私が結婚前で、薬の工場で包装のバイトしていた時代、飼い猫の一匹が病気で余命いくばくかもない5月のある日の昼近く…
線香の香りが一瞬だけ漂いました。
その時は、
『網戸だけ閉めて窓を開けているから(薬の箱やラベルに日付チェックが私がバイトしていた部署)、近所の民家でお香を焚いているのだろう。』
と、思ったのですが…
家に帰ったら、件の我が実家の飼い猫が虹の橋を(午後3時に)渡ったと、母から知らされました。
今、考えれば虫の知らせの類だろうと思います。
2012/3/25(日) 午後 11:53 [ MAYオリーブサンフィッシュ ]
なんか、暖かいお話ですね。
今は失われつつある日本の姿を見た感じです。
人は亡くなっても、縁のある所には必ず来る。
亡き祖父母も時々僕を見ているのかな〜
なんて思いました。
たまにはこういう幽霊話もいいですね!
2012/3/26(月) 午前 2:07 [ ラルフ ]
かっちゃんさん、もーれつア太郎!!懐かし〜!!ア太郎のオヤジの×五郎ですね!!チビ太とかニャロメがこの漫画出身だって知らない方も多いんじゃないかなぁ…。
2012/3/26(月) 午後 11:04
MAYオリーブサンフィッシュさん、虫の知らせって、あるかもしれませんね。

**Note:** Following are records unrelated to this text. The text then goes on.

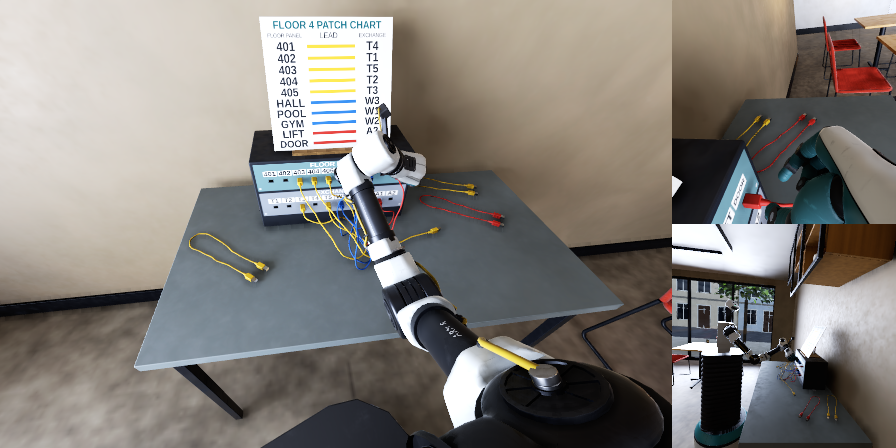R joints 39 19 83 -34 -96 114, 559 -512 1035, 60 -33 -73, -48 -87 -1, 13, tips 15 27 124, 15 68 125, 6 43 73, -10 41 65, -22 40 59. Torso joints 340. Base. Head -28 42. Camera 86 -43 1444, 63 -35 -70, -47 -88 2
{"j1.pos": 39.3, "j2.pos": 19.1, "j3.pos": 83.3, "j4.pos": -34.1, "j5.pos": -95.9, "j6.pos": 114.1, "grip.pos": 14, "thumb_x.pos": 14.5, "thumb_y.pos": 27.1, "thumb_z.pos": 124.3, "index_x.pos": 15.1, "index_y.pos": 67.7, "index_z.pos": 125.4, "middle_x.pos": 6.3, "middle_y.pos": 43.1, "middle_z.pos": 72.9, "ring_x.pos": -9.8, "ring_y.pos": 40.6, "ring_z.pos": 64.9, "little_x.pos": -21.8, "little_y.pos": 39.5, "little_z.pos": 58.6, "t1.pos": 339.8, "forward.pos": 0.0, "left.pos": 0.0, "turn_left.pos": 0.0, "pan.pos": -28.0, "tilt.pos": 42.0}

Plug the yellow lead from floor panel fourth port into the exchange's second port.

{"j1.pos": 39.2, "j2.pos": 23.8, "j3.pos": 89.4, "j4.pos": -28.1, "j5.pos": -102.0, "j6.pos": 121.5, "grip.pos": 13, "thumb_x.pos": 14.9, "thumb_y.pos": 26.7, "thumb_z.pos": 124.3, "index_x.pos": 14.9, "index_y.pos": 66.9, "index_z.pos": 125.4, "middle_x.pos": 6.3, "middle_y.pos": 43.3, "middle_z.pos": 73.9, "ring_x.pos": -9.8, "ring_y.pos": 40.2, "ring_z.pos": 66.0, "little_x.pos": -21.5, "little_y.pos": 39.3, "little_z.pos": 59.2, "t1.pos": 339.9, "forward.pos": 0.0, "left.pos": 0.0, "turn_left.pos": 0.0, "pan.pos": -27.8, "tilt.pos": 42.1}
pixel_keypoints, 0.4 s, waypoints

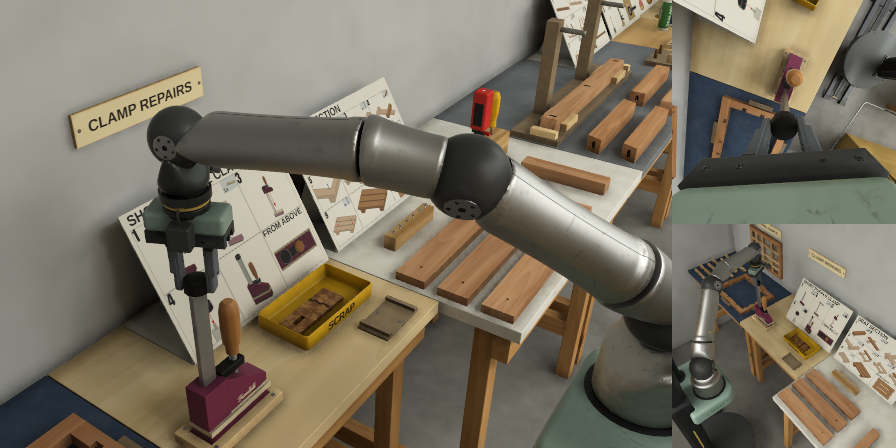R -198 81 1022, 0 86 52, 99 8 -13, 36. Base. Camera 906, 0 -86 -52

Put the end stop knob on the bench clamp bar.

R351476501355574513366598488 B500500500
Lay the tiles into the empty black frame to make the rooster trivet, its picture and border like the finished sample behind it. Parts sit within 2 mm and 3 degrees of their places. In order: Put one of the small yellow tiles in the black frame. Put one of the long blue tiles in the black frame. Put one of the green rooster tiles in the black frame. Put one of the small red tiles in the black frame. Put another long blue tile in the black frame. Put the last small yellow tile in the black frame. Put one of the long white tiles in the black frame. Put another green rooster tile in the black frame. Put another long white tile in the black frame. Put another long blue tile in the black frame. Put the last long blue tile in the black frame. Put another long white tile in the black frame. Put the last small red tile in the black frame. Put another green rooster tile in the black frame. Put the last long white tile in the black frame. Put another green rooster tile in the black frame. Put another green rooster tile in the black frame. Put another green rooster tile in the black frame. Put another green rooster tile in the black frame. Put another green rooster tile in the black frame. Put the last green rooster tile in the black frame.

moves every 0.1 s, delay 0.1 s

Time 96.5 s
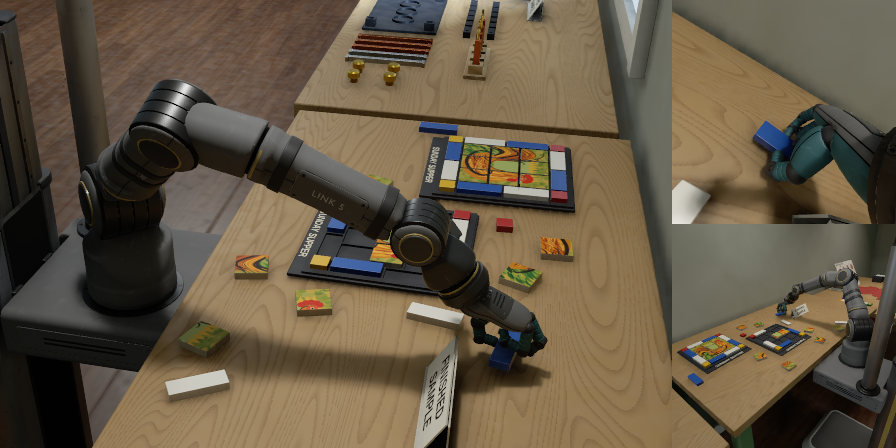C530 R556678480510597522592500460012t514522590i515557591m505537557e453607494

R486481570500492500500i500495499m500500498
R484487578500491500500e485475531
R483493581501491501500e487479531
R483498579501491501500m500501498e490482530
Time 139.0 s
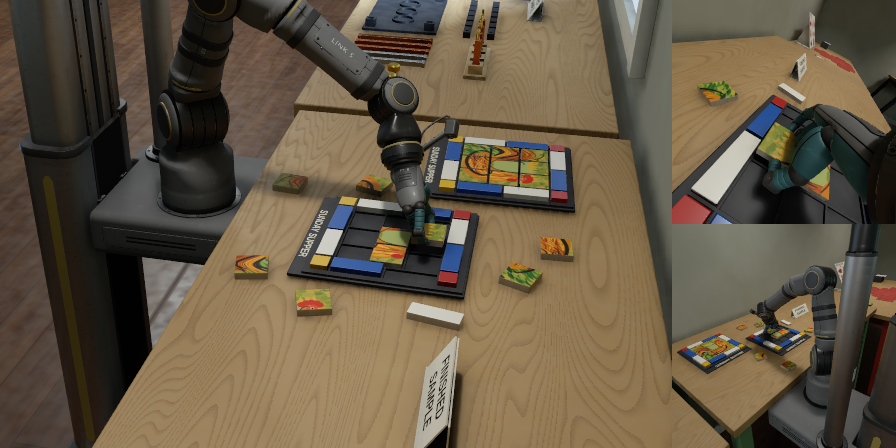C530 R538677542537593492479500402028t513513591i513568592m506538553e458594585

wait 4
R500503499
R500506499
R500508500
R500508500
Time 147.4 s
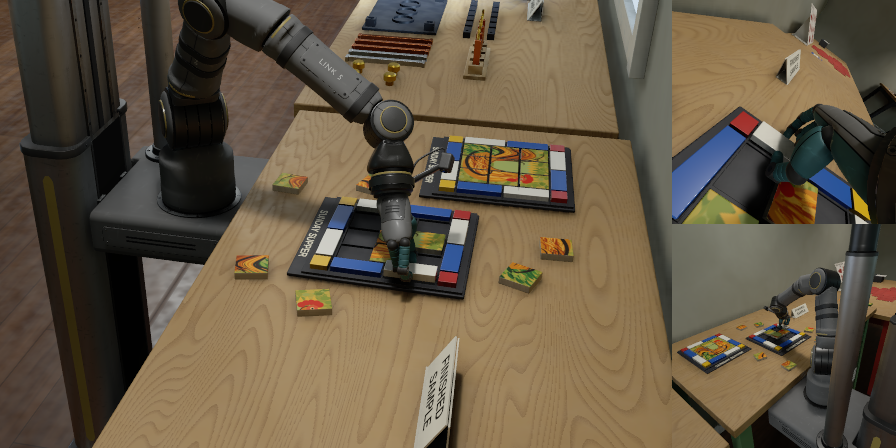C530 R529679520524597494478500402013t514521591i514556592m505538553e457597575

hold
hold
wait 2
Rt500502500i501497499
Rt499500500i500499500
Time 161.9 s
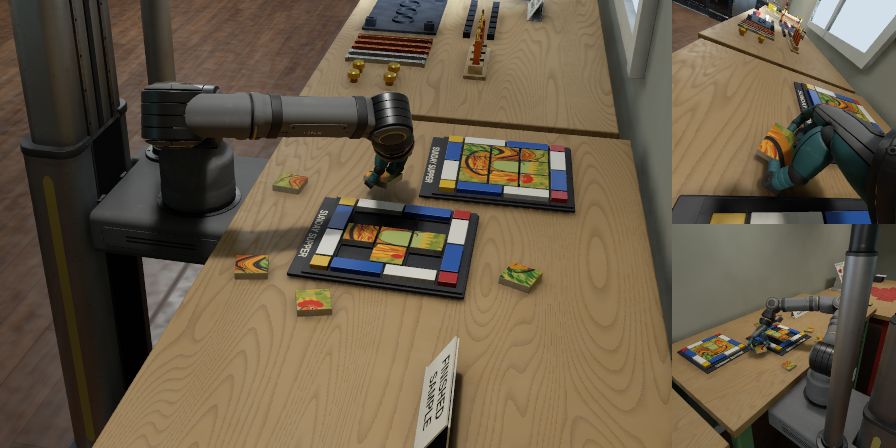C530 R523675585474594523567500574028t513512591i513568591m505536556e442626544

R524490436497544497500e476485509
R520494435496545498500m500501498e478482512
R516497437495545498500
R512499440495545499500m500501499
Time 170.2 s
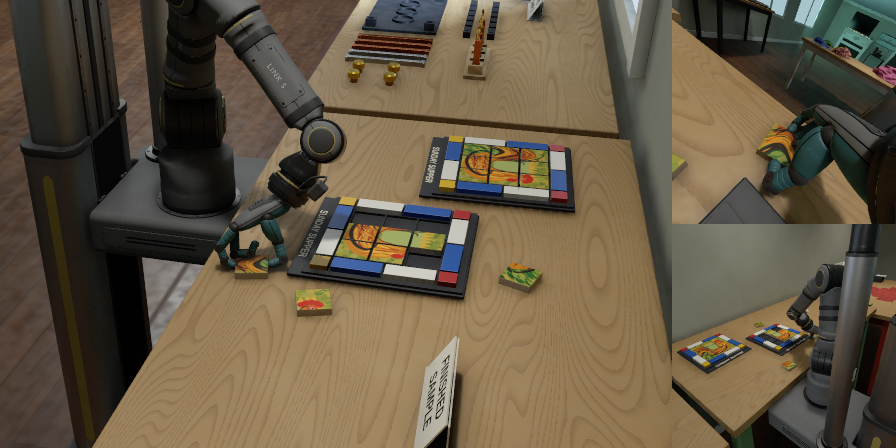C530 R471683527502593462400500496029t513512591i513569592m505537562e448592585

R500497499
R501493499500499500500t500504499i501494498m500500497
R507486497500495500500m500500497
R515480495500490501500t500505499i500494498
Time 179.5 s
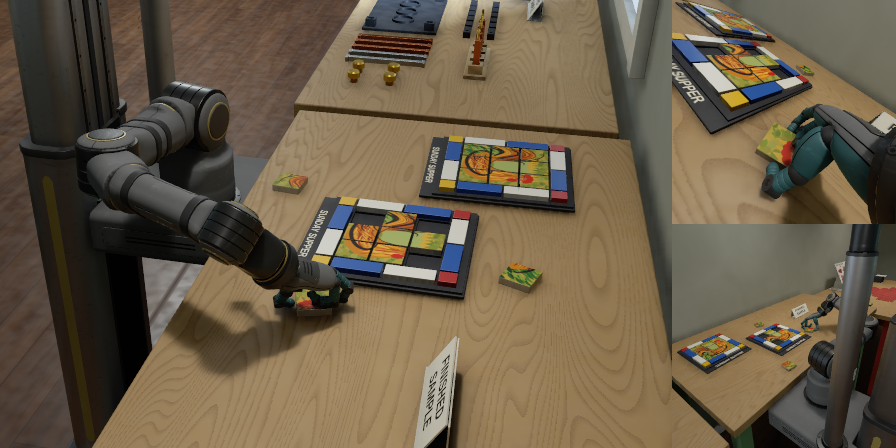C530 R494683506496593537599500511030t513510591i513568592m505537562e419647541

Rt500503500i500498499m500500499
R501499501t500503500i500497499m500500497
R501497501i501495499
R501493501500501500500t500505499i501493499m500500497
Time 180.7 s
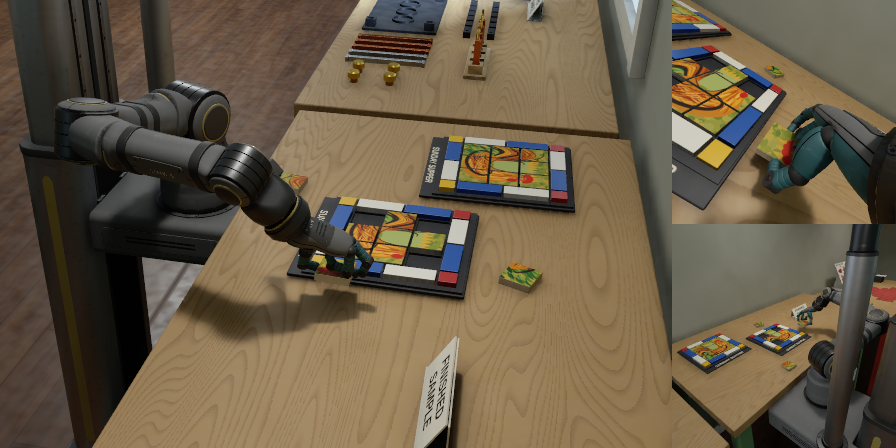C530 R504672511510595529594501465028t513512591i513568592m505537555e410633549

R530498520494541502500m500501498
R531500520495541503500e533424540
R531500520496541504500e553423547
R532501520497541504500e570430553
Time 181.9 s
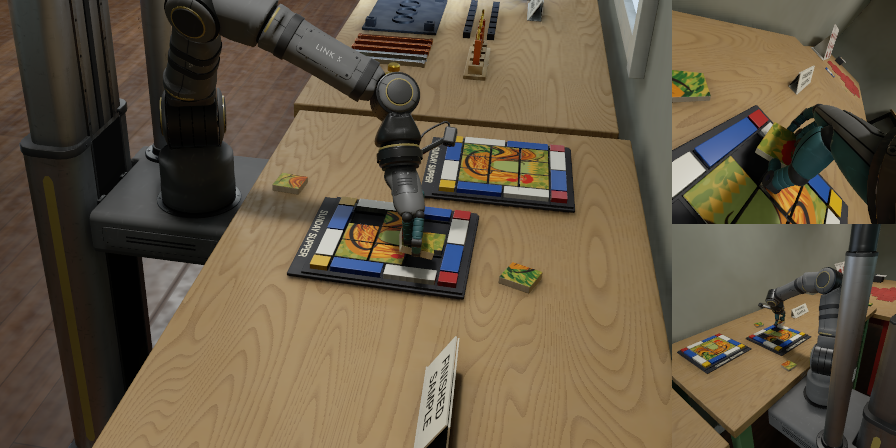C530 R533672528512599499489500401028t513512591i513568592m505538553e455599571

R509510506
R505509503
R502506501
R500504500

それとも猫ちゃんがお別れに来たのかも…。
「コメ怖」に載せさせて頂きます!!
2012/3/26(月) 午後 11:06
ラルフさん、実は見えないだけでしょっちゅうあちこち通り抜けているのかも知れませんね。見えなくて幸いだけど。
2012/3/26(月) 午後 11:08
知り合いの幽霊なら会えて嬉しいよね。たまに愚痴聞いてもらったくらいにして
。
あるお客さんのお母さんて方が所謂見える方なんですが、この間ベランダに居た軍服姿の若い男性に「入ってもいいですか(^^)」と言われて、ものすごーく怒鳴ったら消えたんだそうです。そこのお宅のそばには古い小さな個人のお墓があるそうで、時々いろんな方が家の中を通り抜けて行くそうです。「後からここに家建てたのはこっちだから文句言えないけどさ」とお母さんはおっしゃるそうですが、見ず知らずの男の幽霊に「入ってもいいですか」なんて言われたらぞーっとしますよね。私も久々冷や汗もんの話を聞きました(@_@)。

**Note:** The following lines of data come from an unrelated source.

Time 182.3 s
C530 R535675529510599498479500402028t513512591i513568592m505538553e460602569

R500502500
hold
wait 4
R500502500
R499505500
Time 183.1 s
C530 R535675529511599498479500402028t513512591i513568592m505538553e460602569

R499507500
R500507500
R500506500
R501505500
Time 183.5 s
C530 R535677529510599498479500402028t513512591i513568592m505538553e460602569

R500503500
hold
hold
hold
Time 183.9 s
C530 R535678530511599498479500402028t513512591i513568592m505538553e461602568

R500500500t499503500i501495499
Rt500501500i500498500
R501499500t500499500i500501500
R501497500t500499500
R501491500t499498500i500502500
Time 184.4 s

2012/3/28(水) 午前 7:10 [ クリリン ]
チビ太はおそ松くんですよ〜〜。(^^;)
でも、もーれつア太郎にも出演してて、ア太郎に
「出るマンガ間違えてるぞ」
とツッコまれて赤面しているシーンがあります(笑。。
ココロのボス、ニャロメ、ベシ、デコッパチ、などがメインキャラですぜ。
2012/3/28(水) 午前 9:04
クリリンさん、ちゃんと断ってから入ろうとするとは、さすが軍人さん、礼儀正しいですね。しかし、それを一喝して追い払うとは…つ、強い…。「コメ怖」に載せさせて頂きます!!
2012/3/28(水) 午後 4:07
かっちゃんさん、そうでした…。随分昔の事なんで、入り混じってますね、記憶が。ちなみにわたしはチビ太のお陰でおでんが好きになりました。